The distribution of reads in Lazypipe (33) analysis after the removal of reads matching to Python bivitattus genome. The y axis represents percentage of reads. The reads matching viruses, bacteria, bacteriophages, eukaryota, and unknown (i.e., those not without match) are shown in colors ranging from black to white as indicated in bottom left corner. The number of reads matching each category are presented in written format (% of total reads of the sample and the number of reads in brackets) under each respective sample name.
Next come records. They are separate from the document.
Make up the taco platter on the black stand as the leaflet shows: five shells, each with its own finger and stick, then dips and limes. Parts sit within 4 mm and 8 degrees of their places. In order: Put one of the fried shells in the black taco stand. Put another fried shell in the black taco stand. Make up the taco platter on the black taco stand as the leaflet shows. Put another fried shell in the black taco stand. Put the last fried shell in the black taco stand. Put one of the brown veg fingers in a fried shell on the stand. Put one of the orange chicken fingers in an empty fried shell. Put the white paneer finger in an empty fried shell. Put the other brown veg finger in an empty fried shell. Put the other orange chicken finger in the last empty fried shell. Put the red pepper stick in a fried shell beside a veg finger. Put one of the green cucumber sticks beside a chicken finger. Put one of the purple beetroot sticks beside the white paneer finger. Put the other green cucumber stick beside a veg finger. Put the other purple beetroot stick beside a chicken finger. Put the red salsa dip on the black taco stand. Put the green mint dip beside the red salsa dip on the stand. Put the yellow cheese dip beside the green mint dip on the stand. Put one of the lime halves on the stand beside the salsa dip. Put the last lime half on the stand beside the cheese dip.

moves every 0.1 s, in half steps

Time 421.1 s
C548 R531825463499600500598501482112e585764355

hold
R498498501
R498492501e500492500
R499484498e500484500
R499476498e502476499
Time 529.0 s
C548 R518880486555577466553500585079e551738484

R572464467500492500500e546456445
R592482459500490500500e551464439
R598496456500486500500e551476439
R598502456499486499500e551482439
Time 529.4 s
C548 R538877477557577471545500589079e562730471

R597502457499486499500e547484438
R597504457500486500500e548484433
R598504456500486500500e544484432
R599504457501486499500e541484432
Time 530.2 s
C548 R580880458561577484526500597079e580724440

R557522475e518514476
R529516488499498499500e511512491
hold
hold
The viruses identified through the lazypipe analysis of the samples that went through NGS are summarized in Table 2. The majority of the viral reads not matching arenaviruses included viruses (families Partitiviridae, Chrysoviridae, and Botourmiaviridae) infecting fungi, plants, and possibly insects but also viruses (families Adenoviridae, Picobirnaviridae, and Nodaviridae) that may indeed have infected the studied animals. The analysis confirmed reptarenavirus infection in all of the studied animals and identified hartmanivirus infection in two animals (Table 1, animals C7 and W5). For most samples, the standard lazypipe run did not produce complete segment-length contigs, and we employed MIRA assembler (http://mira-assembler.sourceforge.net/docs/DefinitiveGuideToMIRA.html) as well as Bowtie 2 (34) to assemble full-length arenavirus S and L segments. As presented in Table 1, all animals studied carried the University of Giessen virus (UGV) S segment and aurora borealis virus 3 (ABV-3) L segment, i.e., S6 and L3 segments according to the nomenclature coined by Stenglein et al. (5). Two of the studied animals (Table 1, C7 and W4) showed the presence of more than a single pair of reptarenavirus S and L segments, and both harbored an L4 L segment earlier identified by Stenglein and colleagues (5), which we designated the L segment of pura vida virus 1 (PuVV-1). The analysis revealed two additional L segments, i.e., those of keijut pohjoismaissa virus 1 (KePV-1) and gruetzi mitenant virus 1 (GMV-1), respectively, known as L15 and L19 following the Stenglein et al. (5) nomenclature, in the animal C7. All of the identified reptarenavirus segments were highly similar to those described in earlier studies.

TABLE 2.

Distribution of NGS reads matching to viruses as identified by Lazypipe (33)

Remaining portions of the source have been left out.